ImmunityBio has reported ongoing complete responses of up to 15 months in two recipients of its CAR-NK cell therapy, leading the biopharma to talk up the prospects of the off-the-shelf blood cancer treatment.
Patients in the phase 1 trial are receiving ImmunityBio’s CD19 CAR-NK cell therapy in combination with anti-CD20 antibody rituximab. Last year, the company reported complete responses in two patients with Waldenstrom macroglobulinemia, a type of non-Hodgkin lymphoma. At the time, one of the complete responses had lasted six months.

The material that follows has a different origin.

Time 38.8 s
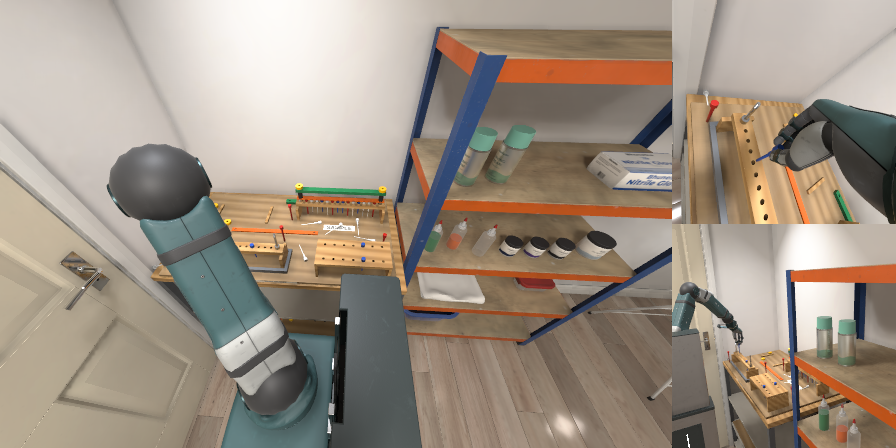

Friday, ImmunityBio said the two complete responses are ongoing after seven and 15 months. The patients received four cycles of CD19 CAR-NK plus rituximab, with no further treatment thereafter. Current standards of care failed both patients, who had extensive disease at baseline.

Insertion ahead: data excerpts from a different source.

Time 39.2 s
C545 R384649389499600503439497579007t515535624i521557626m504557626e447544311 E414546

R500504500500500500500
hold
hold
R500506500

Complete remissions occurred after two treatment cycles. Doctors administered the treatments in outpatient settings without the chemotherapy and lymphodepletion regimens required for some other cell therapies.
“To date, all patients have been treated as outpatients with no serious adverse events, demonstrating the feasibility of delivering potent cellular immunotherapy without the morbidity traditionally associated with cell-based treatments,” Lennie Sender, M.D., chief medical officer, liquid tumors and cell therapy at ImmunityBio, said in a statement.
The biopharma is continuing to enroll patients in the rituximab-combination study while preparing to start a follow-up trial. The next study will assess the CAR-NK cell therapy in combination with rituximab and Anktiva, an IL-15 agonist designed to activate natural killer cells.
The FDA approved ImmunityBio’s Anktiva for bladder cancer in 2024, with the company reporting preliminary net product revenue of $38.3 million for the fourth quarter of 2025.
While sales of Anktiva are growing, ImmunityBio’s promotion of the drug has prompted a warning from the FDA, after the agency took issue with the efficacy statistics quoted by the biopharma.